First is customization. Put a spring in the mechanics of an engine, and I can replace it with a shorter/longer/stronger/weaker spring. I can heat it up to weaken it, grind it down, etc... With software, you are given a black box, binary-only, with no documentation on how it works, and definitely no common interface to access and modify it. So every time car companies add another function to their cars' onboard computers, and take away mechanical systems, there's extreme resistance, as buyers know they're out of the loop, and if they want to adjust anything, or if something should go wrong, they can only take it to the select few company-blessed shops, which have paid the necessary bribes to get enough info to do just a few basic things with the onboard computer. And you're entirely screwed if you want more changes than that, because the company doesn't WANT you to, and without man millions of dollars on the line, you're not even a blip on their radar.

Despite what many believe, cost is almost never a problem. For low cost products, low-end micro-controllers can be found for pennies, and even cheaper are the basic I/O elements like thermistors, power meters, transistors, relays, etc. Yet even the dirt cheap processors sold today can do many millions of calculations per second, far faster than could be needed for damn near any products.

Second, and perhaps more important, is reliability. Computer hardware is EXTREMELY reliable. You can go buy a dirt cheap commodity CPU, RAM and MOBO, and be pretty damn sure it will run for 20 years without a SINGLE error. The only big exception to this is power supplies... a marginal one, not supplying enough power will cause a crash, but that generallyonly happens in the case of the cheapest no-name junk. What's more, go up a small step to a high quality MOBO, ECC RAM, redundant PSUs, UPS, etc., and you'll never ever see a hardware-induced glitch.

The reliability problem comes ENTIRELY from poor software, and mostly commonly available kernels, at that. People don't want to believe that, but the facts are that computers are 100% pure math machines, and math is 100% accurate. A computer will do exactly what you tell it to do, but most people are trying to program their computer through several million lines of indirection... If you write, in hex, a simple loop with a bit of processing, a computer will run it error-free, from here until doomsday, but programing a complex system in hex is much too hard, and human programmers aren't perfect enough to do so.
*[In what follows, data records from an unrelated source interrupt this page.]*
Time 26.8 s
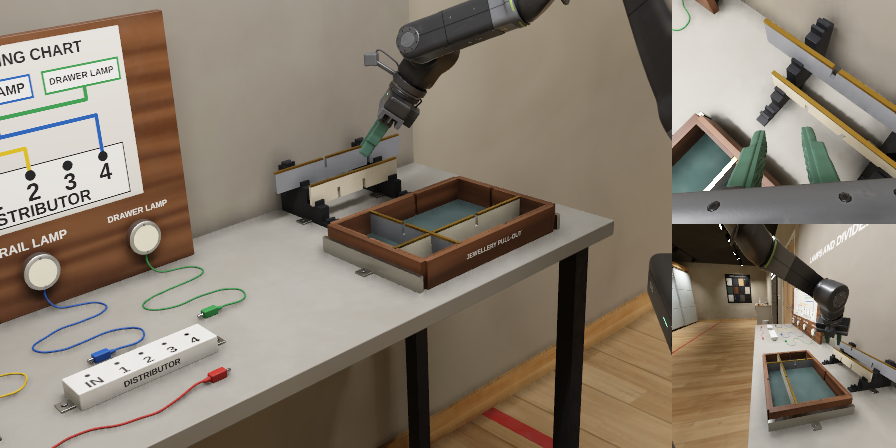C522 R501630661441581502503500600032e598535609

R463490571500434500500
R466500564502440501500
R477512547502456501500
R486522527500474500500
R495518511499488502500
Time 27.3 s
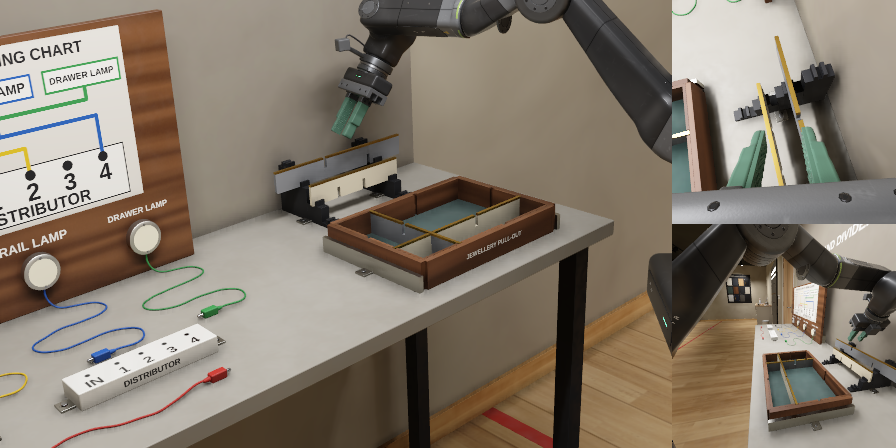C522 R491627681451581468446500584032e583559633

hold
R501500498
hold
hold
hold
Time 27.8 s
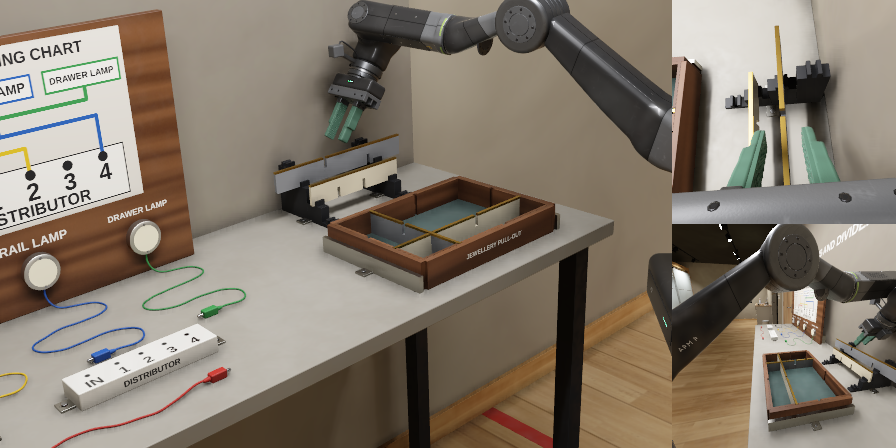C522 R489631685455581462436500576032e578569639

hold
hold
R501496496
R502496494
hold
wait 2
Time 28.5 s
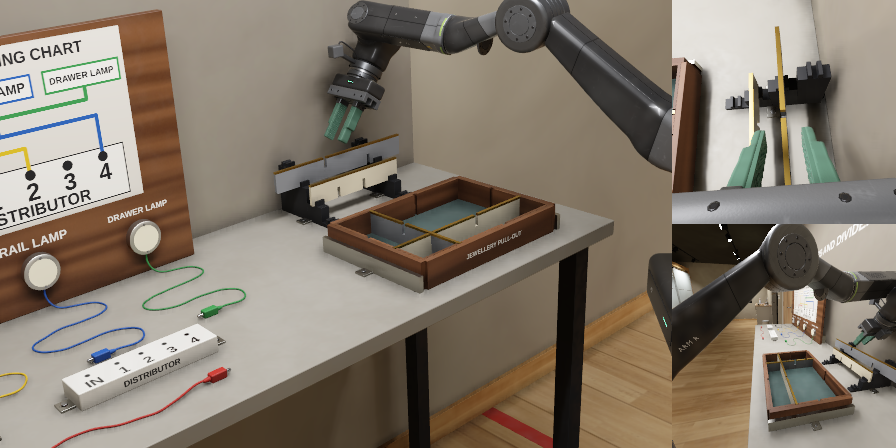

The only real possibility to ensure reliability with reasonable development time is something very much like a micro-kernel. You need a tiny bit (a few hundred KBs) of EXTREMELY-thoroughly audited code, that can very strictly manage memory, do strict input and bounds checking, carefully manage communications between independent modules of code, instantly tear-down and restart any bit of code which shows the slightest signs of an error, and also strictly ensuring real-time operation.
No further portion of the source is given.